Wahoo!
March 30, 2009
Only seven days until the season opener. The Tribe starts the season in Texas.
Go Tribe!
Obama the fiscal moderate.
March 30, 2009
The Wall Street Journal reports on massive government fraud:
A new report found widespread fraud in a government program designed to help small businesses secure federal contracts, a sign of the obstacles the government faces as it launches programs designed to help small businesses dig out of the recession.
The report, issued last week by the Government Accountability Office, uncovered repeated instances of fraud among companies participating in the Small Business Administration’s Historically Underutilized Business Zone, which provides federal contracts to small companies located in low-income communities.
In an investigation of 36 companies in four metropolitan areas, GAO investigators found that 19 didn’t meet program requirements; they were using fake addresses, subcontracting to larger firms, or the majority of their employees were located in a non-HUBZone location. The investigation followed a GAO report issued last summer, which found fraudulent program participants in the Washington, D.C., area and warned the SBA that lax oversight left the program vulnerable to more fraud and misappropriation.

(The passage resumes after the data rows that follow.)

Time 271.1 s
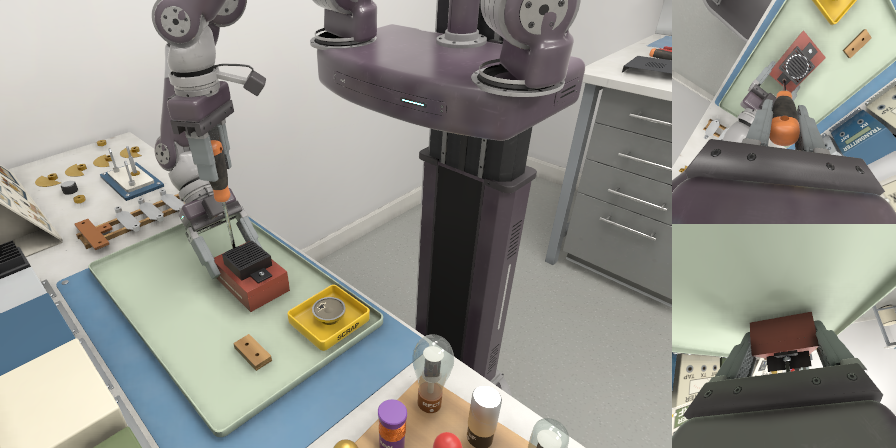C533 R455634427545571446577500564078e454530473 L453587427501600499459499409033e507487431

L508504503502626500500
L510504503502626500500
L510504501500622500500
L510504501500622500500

When the GAO recently checked back into 10 fraudulent companies it found last July, two had been removed from the program. Seven were still HUBZone certified.
Didn’t Candidate Obama promise to go through the budget with a scalpel and to remove ideology from the budget process, using a pragmatic approach to funding the policies that work? Apparently not:
The problems raise questions about the SBA’s ability to manage programs when more money is being funneled into the agency as part of the government’s stimulus plan. Under a new program announced earlier this month, the Treasury department will push $15 billion into small-business lending, by raising government guarantees of SBA loans and buying loan-backed securities.
Of course, the usual suspects claim that the solution is stricter oversight. These apologists for government largesse ignore the fact that when the government spends lots of money, lots of people have perverse incentives to take short cuts and bend the rules.
Remember – Obama is NOT a socialist.
March 30, 2009
Obama takes over General Motors and Chrysler:
President Obama announced what amounts to a do-or-die ultimatum for the struggling automobile industry on Monday, laying out strict standards that the carmakers must meet to get more government aid and declaring that the industry must survive because it is “like no other, an emblem of the American spirit.”
A failure of leadership “from Washington to Detroit” over the years has led the industry to the brink of collapse, the president said, and in more recent days both General Motors and Chrysler have failed to come up with plans adequate to justify the billions more in government help that they are requesting.
“And so today, I am announcing that my administration will offer G.M. and Chrysler a limited period of time to work with creditors, unions and other stakeholders to fundamentally restructure in a way that would justify an investment of additional tax dollars; a period during which they must produce plans that would give the American people confidence in their long-term prospects for success.”
Speaking a day after the White House pushed out the chairman of G.M., the president said Chrysler has been instructed to form a partnership with the Italian automaker Fiat within 30 days as conditions for receiving another much-needed round of government aid.
Thank goodness we have the Smart Set in charge.
March 30, 2009
Vice President Joe Biden thanks Spanish President Zapatero for the latter’s help in Iraq – when, in fact, Zapatero pulled Spain’s troops out of Iraq as soon as he was elected. Good grief!
Restoring our standing in the world.
March 30, 2009
Or not.
According to the New York Times:
The Obama administration has made fortifying the I.M.F. one of its primary goals for the meeting of the Group of 20, which includes leading industrial and developing countries and the European Union. But China, India and other rising powers seem to believe that the made-in-America crisis has curtailed the ability of the United States to set the agenda. They view the Western-dominated fund as a place to begin staking their claim to a greater voice in global economic affairs.
…
One reason the I.M.F. has emerged as such a popular cause is that the United States has been unable to rally countries behind its other major priority: economic stimulus. The European Union opposes further stimulus packages in 2010, arguing that its social safety net makes an increase in government spending unnecessary.
European and American officials are also still divided, to a lesser degree, on how to rewrite international financial regulations. France and Germany are more receptive than the United States to giving regulators supranational authority to scrutinize global banks and other financial companies.
Further, the current head of the European Union, Czech Republic Prime Minister Mirek Topolanek, called President Obama’s economic policies a “road to hell.”
It’s almost as if nations have their own interests to promote and protect regardless of who occupies the White House. Who knew?